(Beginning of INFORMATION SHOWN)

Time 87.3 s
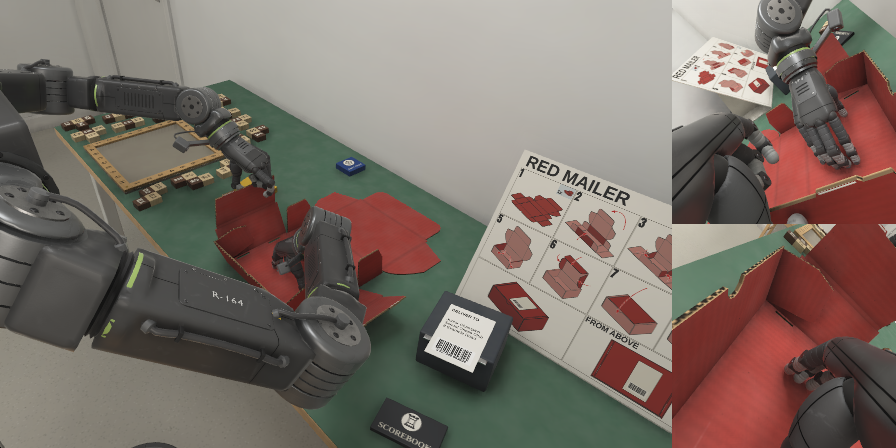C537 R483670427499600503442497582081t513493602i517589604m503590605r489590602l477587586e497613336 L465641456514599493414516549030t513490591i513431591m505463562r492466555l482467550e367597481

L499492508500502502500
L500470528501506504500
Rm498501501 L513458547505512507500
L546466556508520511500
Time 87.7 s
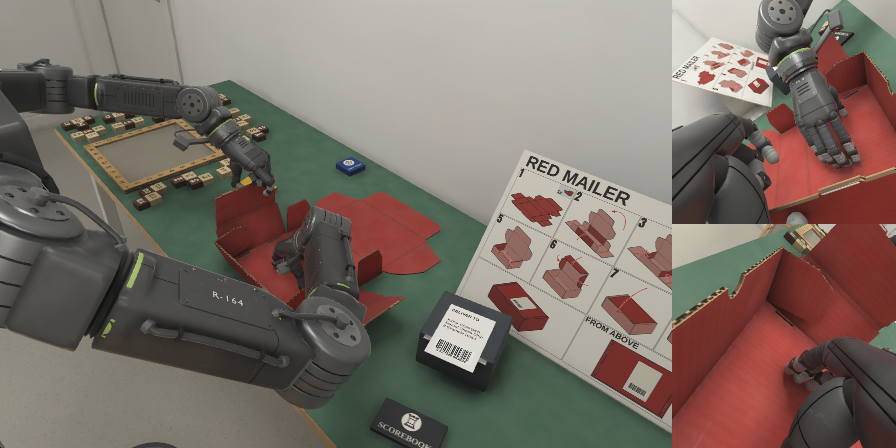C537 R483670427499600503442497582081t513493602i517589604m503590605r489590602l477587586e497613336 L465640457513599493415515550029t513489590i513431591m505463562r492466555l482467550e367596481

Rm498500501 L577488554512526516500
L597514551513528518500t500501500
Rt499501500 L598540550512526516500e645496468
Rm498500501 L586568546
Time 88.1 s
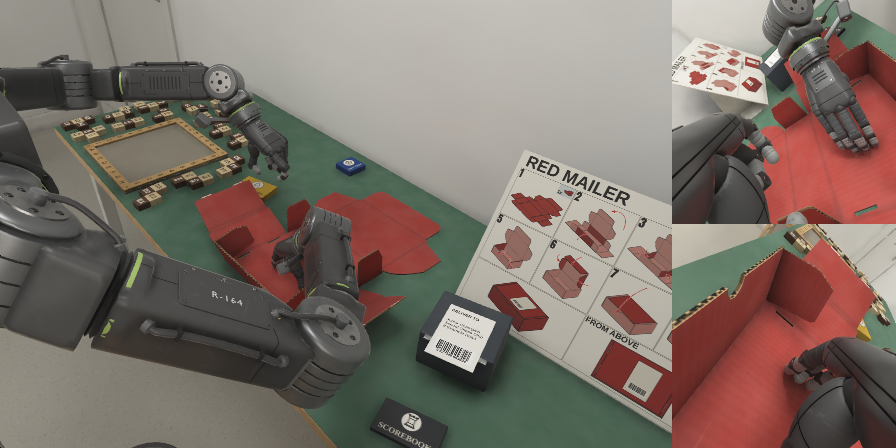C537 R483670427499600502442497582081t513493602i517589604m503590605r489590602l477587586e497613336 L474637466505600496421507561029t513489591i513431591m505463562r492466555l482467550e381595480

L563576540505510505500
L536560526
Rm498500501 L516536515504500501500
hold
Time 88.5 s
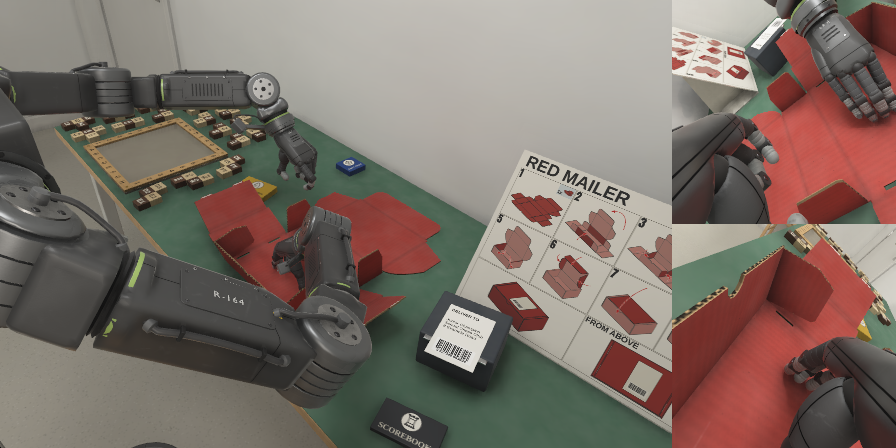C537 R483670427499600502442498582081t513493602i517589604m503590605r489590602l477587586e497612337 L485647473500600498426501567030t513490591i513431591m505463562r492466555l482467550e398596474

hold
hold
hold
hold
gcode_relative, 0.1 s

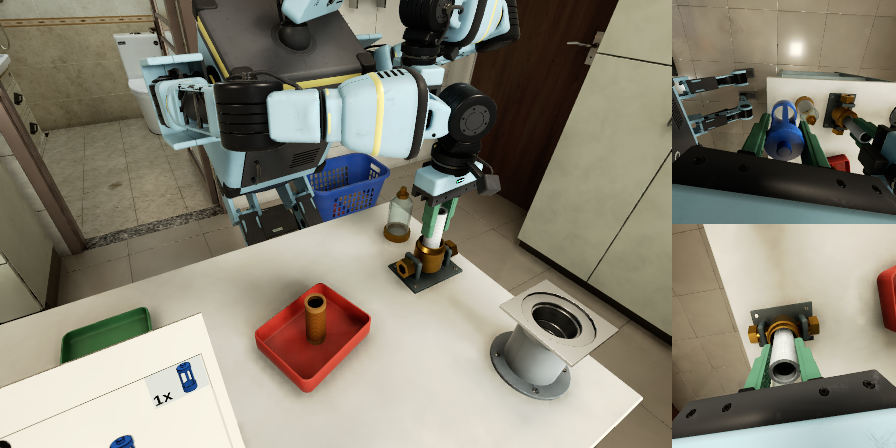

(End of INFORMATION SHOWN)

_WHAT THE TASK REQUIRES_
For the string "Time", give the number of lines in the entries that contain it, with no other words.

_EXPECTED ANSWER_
4